若真是在她院中杀了人见了血,沈鸾肯定会生气的。

裴晏低低笑了一声,目光冷冷在那宫女的脸上掠过:“来人,将她拖下去。”

宫女目瞪口呆,顾不得喉咙的艰涩,拖着发软双腿急急爬至裴晏身侧,她一下又一下往地上磕头。

大雪迷了眼,宫女泪流满面:“陛下恕罪陛下恕罪!奴婢再也不敢了,奴婢再也不敢了,求陛下饶过奴婢这一回……”

话犹未了,心口突然受了重重一脚。

裴晏一脚将宫女踢出三步开外,脸上难掩的嫌弃厌恶:“——李贵。”

李贵忙不迭招手唤来小太监,一人一边架着小宫女离开。

余光瞥见裴晏手上的伤口,李贵惊得跪在地:“陛下,您的手……”

“无碍。”裴晏脸上冷冷,想着刚才碰过宫女的手,又觉恶心嫌弃。

“将她的皮剥下,就……挂在城墙上,以儆效尤。”

宫人伏跪在地,个个瑟瑟发抖,那宫女自知性命不保,然没想到裴晏如此心狠手辣,两眼一翻,直挺挺晕了过去。

李贵垂首跪在地上,只听头顶传来裴晏幽幽一声:“李贵,杖责二十,下去领罚,今夜不用伺候了。”

那女子能如此巧妙出现在梅林,定少不得有人暗中相助。

李贵伏首,不敢为自己喊冤,只低着头:“奴才……谢皇上恩典。”

不过杖责二十,比剥皮挂城墙不知好上多少。然李贵是御前太监总管,皇帝眼前的红人,裴晏都能如此不留情面。

其他宫人见了,更是收了不该有的心思,再不敢做爬上枝头变凤凰的美梦。

蓬莱殿的梅花开得正好,然裴晏的身子却江河日下。

梅花凋零的前几天,裴晏刚好在朝堂上发了一通火。皇帝登基三年,后宫却空无一人,形同虚设。

满朝文武跪在地,户部尚书满鬓银白,颤巍巍跪在地:“陛下,选秀之事不可耽搁,陛下、陛下……”

高高的御案上摆着厚厚的一沓折子,皆是劝说裴晏选秀。

后宫无人,裴晏足下无一个子嗣。虽说新帝性子暴戾无情,然只要腹中有了皇子……

众臣伏跪在地,人人心思各异。

金銮殿殿宇巍峨,悄无声息屹立在朝霞中。

晨光微露,檐角下的飞龙映着日光,好似要奔腾而起。

裴晏高坐在龙椅上,随手翻开一本奏折,字字珠玑,字字泣血。他冷眼睥睨着朝下众人,忽觉无趣。

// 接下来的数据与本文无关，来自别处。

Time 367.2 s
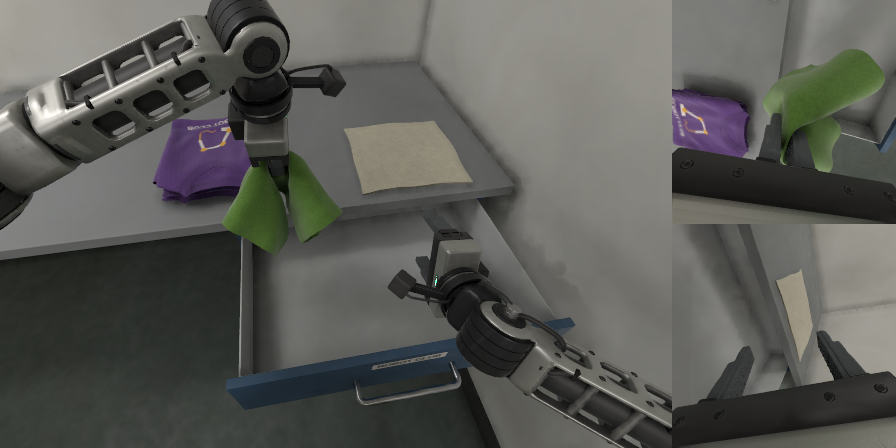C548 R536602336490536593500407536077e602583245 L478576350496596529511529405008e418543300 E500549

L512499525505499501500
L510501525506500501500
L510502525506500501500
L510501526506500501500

户部尚书跪在地上,他这人本就冥顽不灵,固执己见,在朝中从不结党营私,只唯皇帝一人是从,墨守成规。

今见裴晏如此,户部尚书忽然心生狠意,他抬首:“陛下今日若不答应老臣,老臣便撞死在这里。皇家无子嗣,老臣何来的脸面,去见先帝!”

话音刚落,户部尚书直直撞向朱漆圆柱。

众人一哄而上,齐齐手忙脚乱,将户部尚书拽住,好声好气劝说。

“不至于不至于,不就因为一次选秀,何至于此。”

“糊涂啊,这要真的闹出人命,你该当如何?”

户部尚书被人搀扶着,一张老脸涨得紫红,气喘吁吁,jsg说不出话。

片刻,方喃喃:“陛下,老臣一片真心……”

“……一片真心?”

龙椅上的裴晏忽的站起,目光环视大殿。头戴冕冠,冕檐上垂着的冕旒随着他的动作轻轻晃动。

众臣再不敢莽撞,齐齐跪下行礼。

倏听哗啦一声,龙案上的奏折齐齐被裴晏扫落在地。

裴晏面目森然,阴冷可怖:“朕的家事,何时轮到你们插手了?”

众臣齐曰:“臣不敢。”

“不敢?”裴晏低声冷笑,重重甩袖,“户部尚御前失仪,杖责五十,即日起革去官职,流放边疆。”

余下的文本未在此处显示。